Do walki o warte ponad 840 milionów dolarów zamówienie na dwanaście śmigłowców na powrót włączyli się Amerykanie, którzy początkowo nie złożyli oferty w wyznaczonym terminie. Kilka tygodni później Waszyngton przesłał list określający potencjalny koszt i harmonogram dostaw MH-60R Seahawków w ramach programu Foreign Military Sales, nie zaś na zasadach komercyjnych bezpośrednio od producenta.

– Zdecydowaliśmy się rozważyć amerykańską opcję FMS – przyznał rzecznik DAPA Park Jung-eun w rozmowie z Defense News. Nowe zapytanie ofertowe ma być wystosowane w ciągu dwóch miesięcy. Leonardo zapewnia, że jest gotów do udziału w rywalizacji prowadzonej na „uczciwych i transparentnych zasadach”. Z kolei południowokoreańscy analitycy zaznaczają, iż śmigłowce Lockheeda Martina, owszem, mogą okazać się tańsze, ale zakup w ramach FMS wymusza rezygnację z korzystnego offsetu.

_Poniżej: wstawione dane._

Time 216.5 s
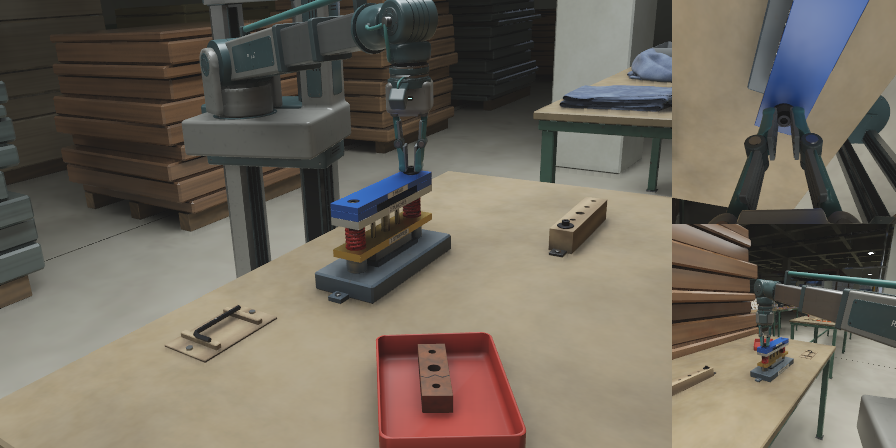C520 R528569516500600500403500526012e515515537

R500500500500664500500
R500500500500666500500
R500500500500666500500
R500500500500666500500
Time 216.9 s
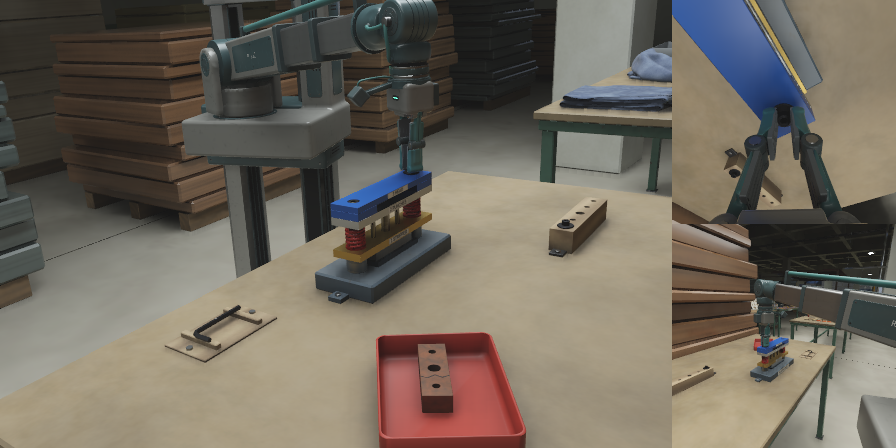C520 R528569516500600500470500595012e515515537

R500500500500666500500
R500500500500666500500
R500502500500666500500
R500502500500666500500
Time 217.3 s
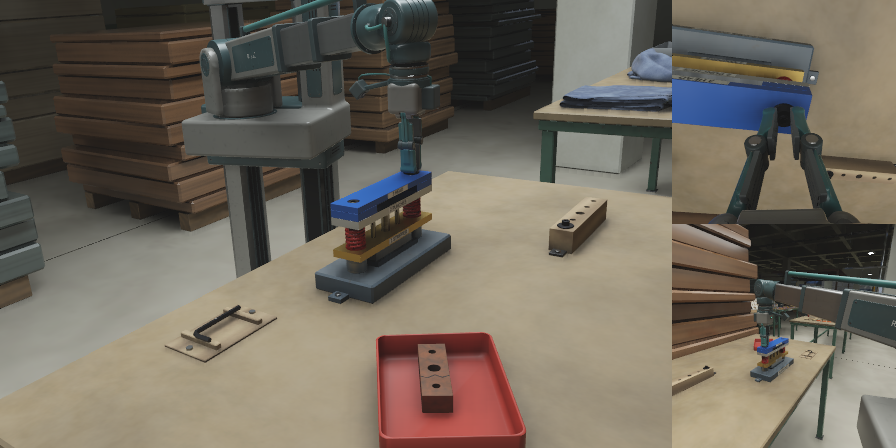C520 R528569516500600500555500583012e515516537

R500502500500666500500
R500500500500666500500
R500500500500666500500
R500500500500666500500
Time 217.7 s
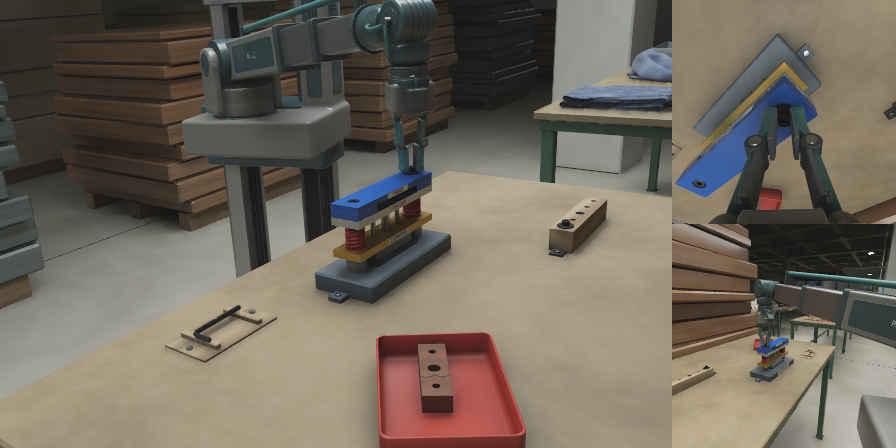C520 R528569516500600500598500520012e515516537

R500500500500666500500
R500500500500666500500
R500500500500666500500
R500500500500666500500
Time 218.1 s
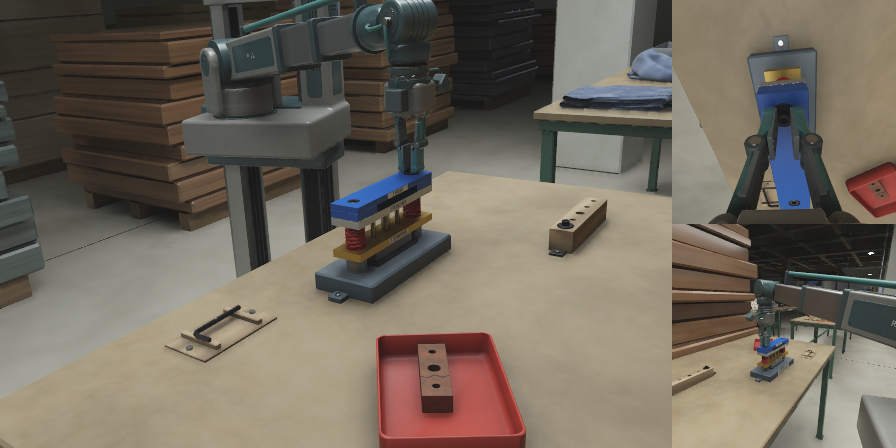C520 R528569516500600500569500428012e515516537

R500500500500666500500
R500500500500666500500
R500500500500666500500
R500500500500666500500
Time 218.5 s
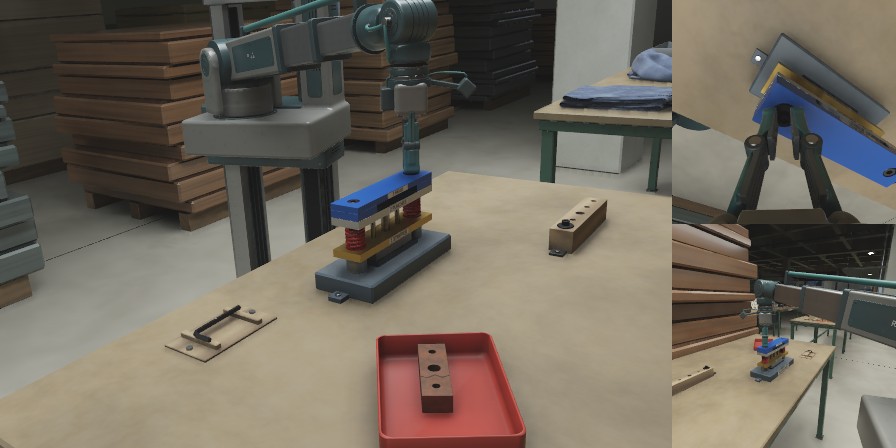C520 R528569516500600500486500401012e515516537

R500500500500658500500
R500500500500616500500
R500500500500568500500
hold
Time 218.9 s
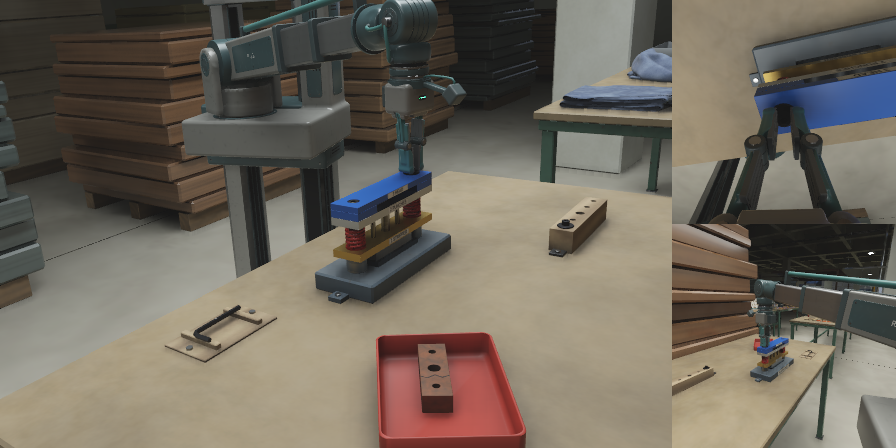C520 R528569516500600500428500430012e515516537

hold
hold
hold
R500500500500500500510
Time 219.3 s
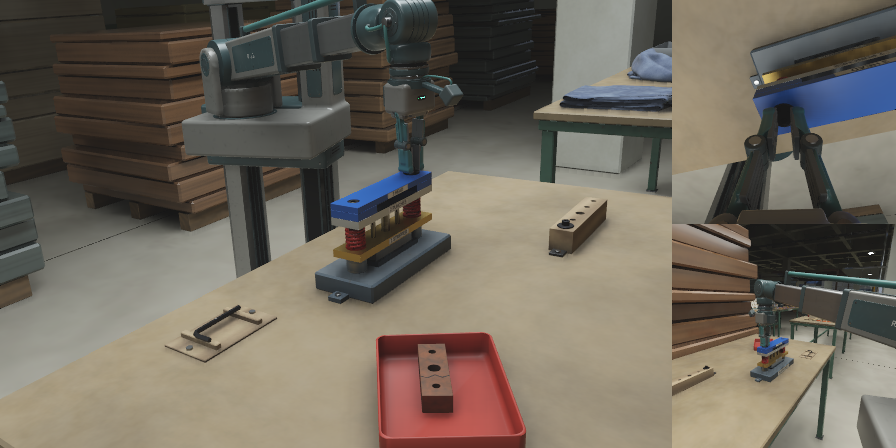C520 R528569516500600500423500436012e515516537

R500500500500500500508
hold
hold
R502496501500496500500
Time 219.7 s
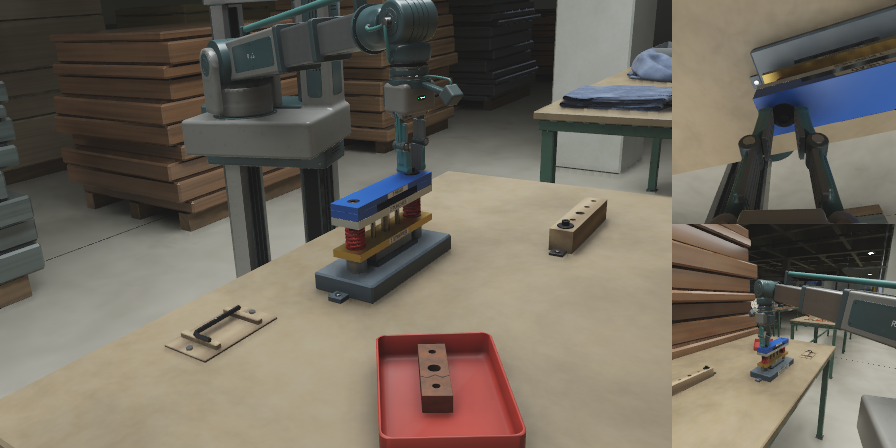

Na korzyść włoskiej oferty z pewnością przemawia to, że Seul dopiero co kupił jedną partię Wildcatów. Trzeba pamiętać, iż w koreańskiej marynarce służą również śmigłowce rodziny UH-60, ale nie mogą one bazować na niszczycielach typu KDX-III. Leonardo podkreśla także wartość radiolokatora AESA Selex Seaspray 7000E w potencjalnej konfrontacji z Koreą Północną.

Zobacz też: Japoński P-1 na celowniku niszczyciela z Korei Południowej

(defensenews.com)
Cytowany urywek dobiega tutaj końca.